Discover how the Golang Runtime Scheduler manages goroutines efficiently. Learn its key components, features, and benefits in our in-depth guide.

Jan 26, 2023

Kevin Kelche

The Golang Scheduler

Introduction

What makes Go a great language to work with is its concept of concurrency. Concurrency, in its simplest definition, refers to the capability of running multiple tasks at the same time. This is a highly powerful concept, but it presents numerous challenges. Fortunately, the Go team has made it easy to handle concurrency in Go. In this article, we will explore the Go runtime and uncover how the scheduler operates

Some Prehumble

...
func main() {
    for i := 0; i < 10; i++ {
        go func(i int) {
            fmt.Println(i)
        }(i)
    }
    time.Sleep(1 * time.Second)
}

The Go runtime is responsible for the communication between the Go program and the hardware (via OS) as demonstrated in the image below.

Before running program

When the above code has compiled the function go func(...) is compiled to a runtime function called runtime.newProc. This function is responsible for creating a new goroutine. A goroutine is a lightweight thread managed by the Go runtime. The code below shows the implementation of the runtime.newProc function.

...
func main(){
    for i := 0; i < 10; i++ {
        runtime.newProc(0, func(i int) {
            fmt.Println(i)
        }, i)
    }
    time.Sleep(1* time.Second)
    }

On run program

As you can see in the above image, goroutines operate in a user space and not in a kernel space. The difference between the two is that the kernel space is managed by the OS and the user space is managed by the Go runtime. In the kernel space, the OS manages the threads, this level is expensive to operate in. The Go runtime manages the goroutines in the user space, and as earlier explained the goroutines are lightweight threads.
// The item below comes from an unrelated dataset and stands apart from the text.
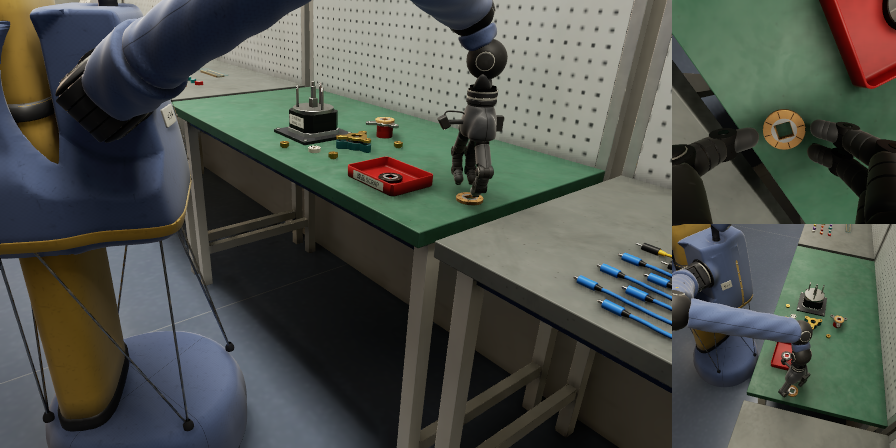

Any execution happens through the running or kernel threads in the cores. There can exist more kernel threads than cores, but there can never be more running threads than cores. The same applies to goroutines, there can exist more goroutines than kernel threads.

After this now it begs the question, how do we get the goroutines to run on the cores? As in a way to map our goroutines to the kernel threads. This is where user space scheduling comes in.

The Scheduler

Now that we have a basic understanding of how the Go runtime works, we can take a look at the scheduler.

In computing, a scheduler is a program that decides which process should be executed next. The Golang scheduler is responsible for scheduling the goroutines to the kernel threads. There are various types of schedulers, but the one we are interested in is the user space schedulers. The user space scheduler is responsible for scheduling tasks between the user space and the kernel space.

The M:N Scheduler

There are different types of user space schedulers, but we are interested in the one implemented by the Go runtime, which is M:N. The M:N scheduler is a scheduler that maps N goroutines to M kernel threads. The M:N scheduler is implemented in the Go runtime, and it is responsible for scheduling the goroutines to the kernel threads.

The advantage of such a scheduler is that it is flexible and allows the existence of more goroutines than kernel threads.

M:N scheduler

States of a Goroutine

A goroutine can be in one of the following states:

Goroutine states

Runnable: A goroutine is runnable when it is ready to be executed and waiting for the kernel thread to execute it. A goroutine can be in a runnable state when it is created or after it has been unblocked.
Running: A goroutine is running when it is being executed by a kernel thread.
Blocked: A goroutine is blocked when it is waiting for an event to happen. This can be a channel operation, a system call, or a mutex.

How Does the Scheduler keep track of Goroutines?

The scheduler keeps track of the goroutines in a run queue. The run queue is a queue of goroutines that are ready to be executed. The scheduler is responsible for adding goroutines to the run queue and removing them from the run queue. The run queue follows the FIFO (First In First Out) principle.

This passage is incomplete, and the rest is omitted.